The answer: build upon LiveCaptionsXR. Evolve it into a system for controlling robots at home. A trainer and PC replacement for spatial computing.
ContinuonXR (612 commits) consumed November and December—536 commits in December alone. It’s an XR system that grew directly from the accessibility work, expanding into broader spatial computing applications.
ContinuonAI represents something more ambitious: proving that general AI for useful embodied robotics is feasible with under $600 in parts and a shared “brain” model that can work across robots while retaining local memories. No transformer-based LLMs required.
SlopMusic (42 commits) was a one-day experiment with music generation. When you can build that fast, why not try everything?
SchweitzerPTA was a neat workflow experiment: Google Stitch → Jules → Antigravity → Gemini CLI with conductor. The toolchain for vibe coding keeps evolving.
Why Home, Not Work
I keep my professional vibe coding minimal. Experiments are best left for home use.
At home, I choose the architecture, languages, frameworks, and tooling without compromise. I chase rabbit holes. Dart one week, Rust the next, TypeScript after that.
- Python: 11 repositories
- TypeScript: 11 repositories
- Dart: 11 repositories
- JavaScript: 11 repositories
- PowerShell: 8 repositories
- Plus Swift, HTML, Astro, Go, C, C++, Rust, and MDX
Professional codebases need stability. Home labs need freedom.
Do The Tradeoffs Matter?
Do the costs and tradeoffs of AI tooling really matter for home projects?
They don’t—until they do.
Most of these tools work with free tiers or very reasonable subscriptions. I’m not running a business on most of these. I’m learning, experimenting, and occasionally shipping something useful.

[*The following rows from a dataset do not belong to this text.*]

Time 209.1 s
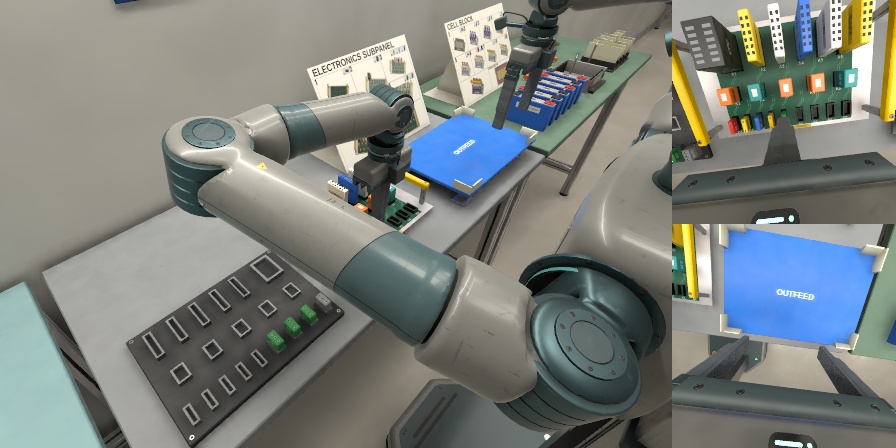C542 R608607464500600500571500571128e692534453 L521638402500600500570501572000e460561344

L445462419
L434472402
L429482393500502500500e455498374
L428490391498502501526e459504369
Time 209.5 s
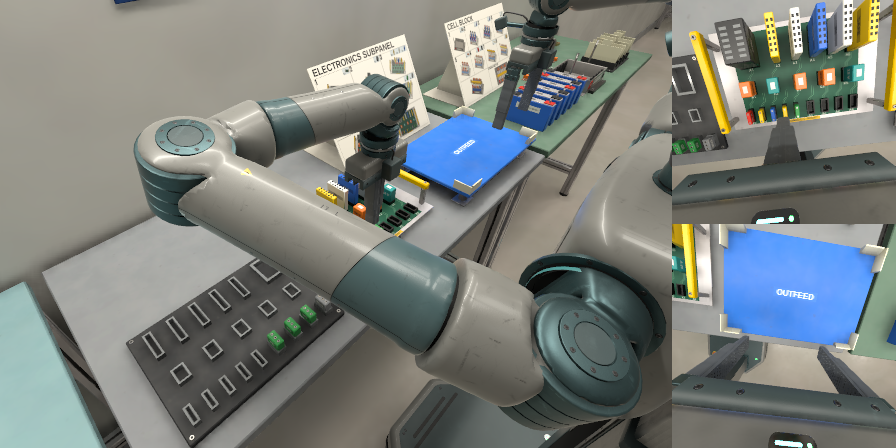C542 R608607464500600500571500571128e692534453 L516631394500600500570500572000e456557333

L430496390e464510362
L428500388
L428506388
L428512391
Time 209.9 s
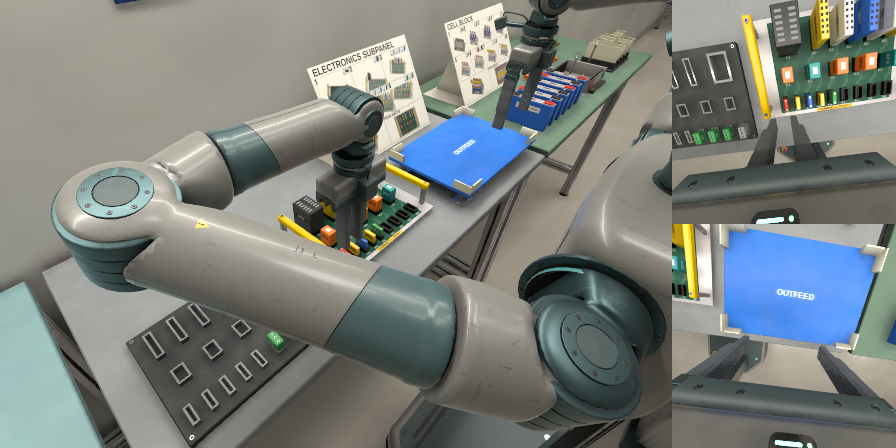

The real tradeoff is mental: accepting rough first versions, accepting that projects will be archived after burst activity, accepting that the value was in the building.
The Cleanup Ahead
There’s a flip side to explosive productivity: repositories are growing. Some reflect unfinished and bloated states of rapid experimentation. Not every burst project needs to live forever.

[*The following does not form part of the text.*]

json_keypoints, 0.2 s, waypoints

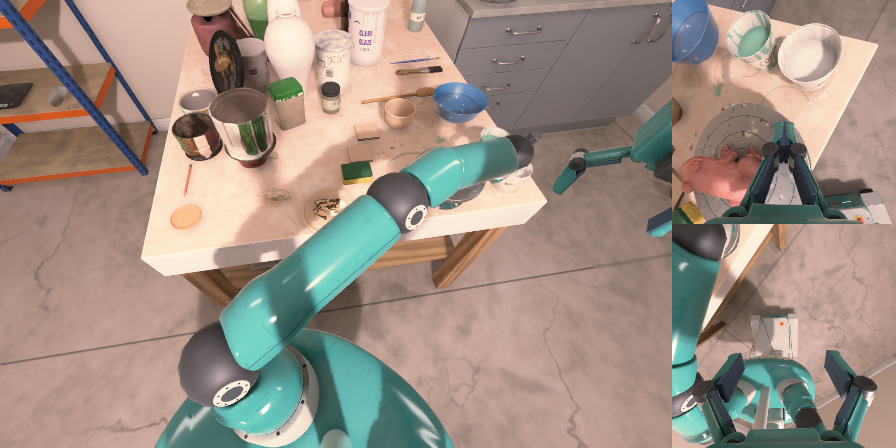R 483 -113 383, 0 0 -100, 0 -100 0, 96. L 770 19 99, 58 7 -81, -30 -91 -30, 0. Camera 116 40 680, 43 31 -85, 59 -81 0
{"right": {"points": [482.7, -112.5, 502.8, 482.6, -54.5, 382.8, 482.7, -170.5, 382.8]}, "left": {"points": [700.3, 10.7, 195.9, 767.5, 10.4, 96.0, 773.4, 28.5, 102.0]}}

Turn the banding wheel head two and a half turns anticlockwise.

It’s a good time to archive some of these. Some I may revisit (BananaBread could be polished). Some I may publish. Many served their purpose as learning vehicles.
The beauty of home coding is that there’s no pressure either way.
Meta: This Post Is Vibe-Coded
This very blog post demonstrates what I’m describing.
The analytics, the heatmap visualization, the project classifications—all generated by a Python script I built with AI assistance. It pulls from the GitHub API, classifies projects, generates narratives, and produces the SVG timeline above.
Want to run your own year-in-review? Check out the README:
- Complete repository analytics as JSON
- Visual activity timelines as SVG
- Blog draft templates
- Monthly recaps with narratives
- Individual project spotlight files
The script took an evening to build. It would have taken a week before.
Looking Forward
Seventy-six new projects. Eleven reaching production. A ten-year project finally shipped. An accessibility tool evolving into embodied AI for home robotics.
This isn’t about AI replacing developers. It’s about removing the friction that kept projects in limbo. It’s about matching the pace of building to the speed of ideas.
The trajectory is clear: from chasing business validation to just building. From accessibility tools to spatial computing. From single projects to an ecosystem.
2025 was the year vibe coding went from curiosity to workflow. ContinuonXR and ContinuonAI point toward what 2026 might bring: home robotics, embodied AI, and spatial computing—all built at the speed of vibe.
Generated with data from the GitHub Timeline Analytics tool—itself a product of vibe coding.